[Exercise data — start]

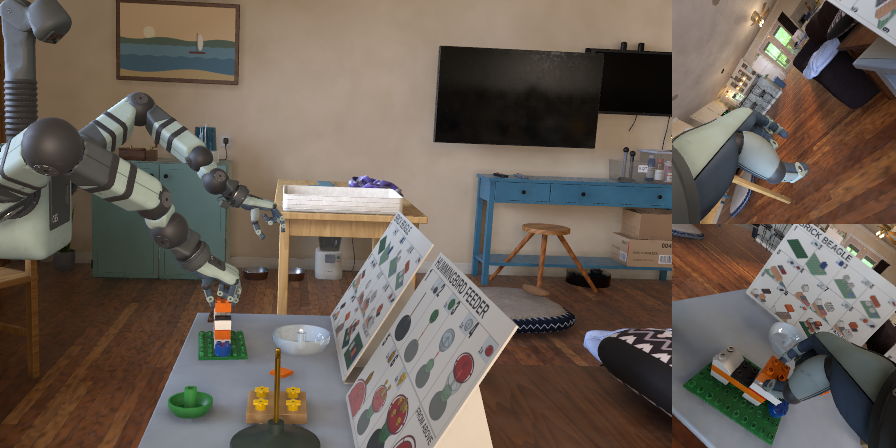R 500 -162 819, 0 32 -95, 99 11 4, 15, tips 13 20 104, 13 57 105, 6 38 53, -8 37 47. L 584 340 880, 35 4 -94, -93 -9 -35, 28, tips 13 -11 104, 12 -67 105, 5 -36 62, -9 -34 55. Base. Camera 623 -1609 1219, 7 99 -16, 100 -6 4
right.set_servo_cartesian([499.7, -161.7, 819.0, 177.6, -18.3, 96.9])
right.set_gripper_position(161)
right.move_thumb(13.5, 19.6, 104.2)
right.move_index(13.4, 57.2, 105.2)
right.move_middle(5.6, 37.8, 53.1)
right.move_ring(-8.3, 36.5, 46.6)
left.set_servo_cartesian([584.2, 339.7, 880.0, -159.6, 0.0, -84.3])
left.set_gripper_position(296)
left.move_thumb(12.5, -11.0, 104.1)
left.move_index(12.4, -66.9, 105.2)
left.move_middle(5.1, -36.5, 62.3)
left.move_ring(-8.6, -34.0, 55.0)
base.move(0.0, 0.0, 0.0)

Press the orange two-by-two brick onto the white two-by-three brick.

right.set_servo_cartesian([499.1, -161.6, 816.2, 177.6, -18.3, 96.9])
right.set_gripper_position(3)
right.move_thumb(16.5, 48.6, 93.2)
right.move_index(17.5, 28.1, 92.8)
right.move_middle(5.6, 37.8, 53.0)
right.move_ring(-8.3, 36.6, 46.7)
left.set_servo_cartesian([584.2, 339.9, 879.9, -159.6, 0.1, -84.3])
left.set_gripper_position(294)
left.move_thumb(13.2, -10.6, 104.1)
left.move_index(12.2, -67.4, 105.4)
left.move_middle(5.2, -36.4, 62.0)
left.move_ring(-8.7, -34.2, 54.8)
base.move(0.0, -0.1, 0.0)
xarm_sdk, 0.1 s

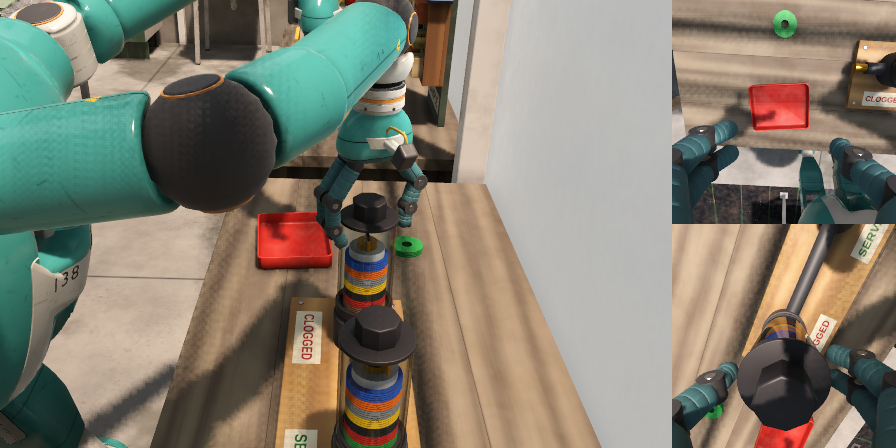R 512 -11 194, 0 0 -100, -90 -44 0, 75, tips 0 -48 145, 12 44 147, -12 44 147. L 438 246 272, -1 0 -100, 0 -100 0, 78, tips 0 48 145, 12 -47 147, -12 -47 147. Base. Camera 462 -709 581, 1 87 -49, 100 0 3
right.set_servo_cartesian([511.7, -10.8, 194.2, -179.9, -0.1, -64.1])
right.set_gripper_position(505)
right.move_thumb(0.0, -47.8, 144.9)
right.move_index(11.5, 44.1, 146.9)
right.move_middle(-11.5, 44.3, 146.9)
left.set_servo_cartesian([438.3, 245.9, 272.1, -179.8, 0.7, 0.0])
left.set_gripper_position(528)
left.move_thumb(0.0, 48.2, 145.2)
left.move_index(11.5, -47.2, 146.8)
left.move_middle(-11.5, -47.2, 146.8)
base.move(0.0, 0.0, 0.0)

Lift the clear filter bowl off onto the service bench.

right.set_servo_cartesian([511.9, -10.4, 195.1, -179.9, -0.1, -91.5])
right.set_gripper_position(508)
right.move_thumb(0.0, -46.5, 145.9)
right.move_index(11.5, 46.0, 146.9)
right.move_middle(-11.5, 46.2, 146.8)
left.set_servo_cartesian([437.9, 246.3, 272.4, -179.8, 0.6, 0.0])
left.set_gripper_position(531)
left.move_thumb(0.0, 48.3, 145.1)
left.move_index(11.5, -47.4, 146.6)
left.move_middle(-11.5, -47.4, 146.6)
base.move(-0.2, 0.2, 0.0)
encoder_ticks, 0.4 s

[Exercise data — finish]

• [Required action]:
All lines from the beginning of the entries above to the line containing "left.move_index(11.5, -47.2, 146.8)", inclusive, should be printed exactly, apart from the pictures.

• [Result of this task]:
R 500 -162 819, 0 32 -95, 99 11 4, 15, tips 13 20 104, 13 57 105, 6 38 53, -8 37 47. L 584 340 880, 35 4 -94, -93 -9 -35, 28, tips 13 -11 104, 12 -67 105, 5 -36 62, -9 -34 55. Base. Camera 623 -1609 1219, 7 99 -16, 100 -6 4
right.set_servo_cartesian([499.7, -161.7, 819.0, 177.6, -18.3, 96.9])
right.set_gripper_position(161)
right.move_thumb(13.5, 19.6, 104.2)
right.move_index(13.4, 57.2, 105.2)
right.move_middle(5.6, 37.8, 53.1)
right.move_ring(-8.3, 36.5, 46.6)
left.set_servo_cartesian([584.2, 339.7, 880.0, -159.6, 0.0, -84.3])
left.set_gripper_position(296)
left.move_thumb(12.5, -11.0, 104.1)
left.move_index(12.4, -66.9, 105.2)
left.move_middle(5.1, -36.5, 62.3)
left.move_ring(-8.6, -34.0, 55.0)
base.move(0.0, 0.0, 0.0)

Press the orange two-by-two brick onto the white two-by-three brick.

right.set_servo_cartesian([499.1, -161.6, 816.2, 177.6, -18.3, 96.9])
right.set_gripper_position(3)
right.move_thumb(16.5, 48.6, 93.2)
right.move_index(17.5, 28.1, 92.8)
right.move_middle(5.6, 37.8, 53.0)
right.move_ring(-8.3, 36.6, 46.7)
left.set_servo_cartesian([584.2, 339.9, 879.9, -159.6, 0.1, -84.3])
left.set_gripper_position(294)
left.move_thumb(13.2, -10.6, 104.1)
left.move_index(12.2, -67.4, 105.4)
left.move_middle(5.2, -36.4, 62.0)
left.move_ring(-8.7, -34.2, 54.8)
base.move(0.0, -0.1, 0.0)
xarm_sdk, 0.1 s

R 512 -11 194, 0 0 -100, -90 -44 0, 75, tips 0 -48 145, 12 44 147, -12 44 147. L 438 246 272, -1 0 -100, 0 -100 0, 78, tips 0 48 145, 12 -47 147, -12 -47 147. Base. Camera 462 -709 581, 1 87 -49, 100 0 3
right.set_servo_cartesian([511.7, -10.8, 194.2, -179.9, -0.1, -64.1])
right.set_gripper_position(505)
right.move_thumb(0.0, -47.8, 144.9)
right.move_index(11.5, 44.1, 146.9)
right.move_middle(-11.5, 44.3, 146.9)
left.set_servo_cartesian([438.3, 245.9, 272.1, -179.8, 0.7, 0.0])
left.set_gripper_position(528)
left.move_thumb(0.0, 48.2, 145.2)
left.move_index(11.5, -47.2, 146.8)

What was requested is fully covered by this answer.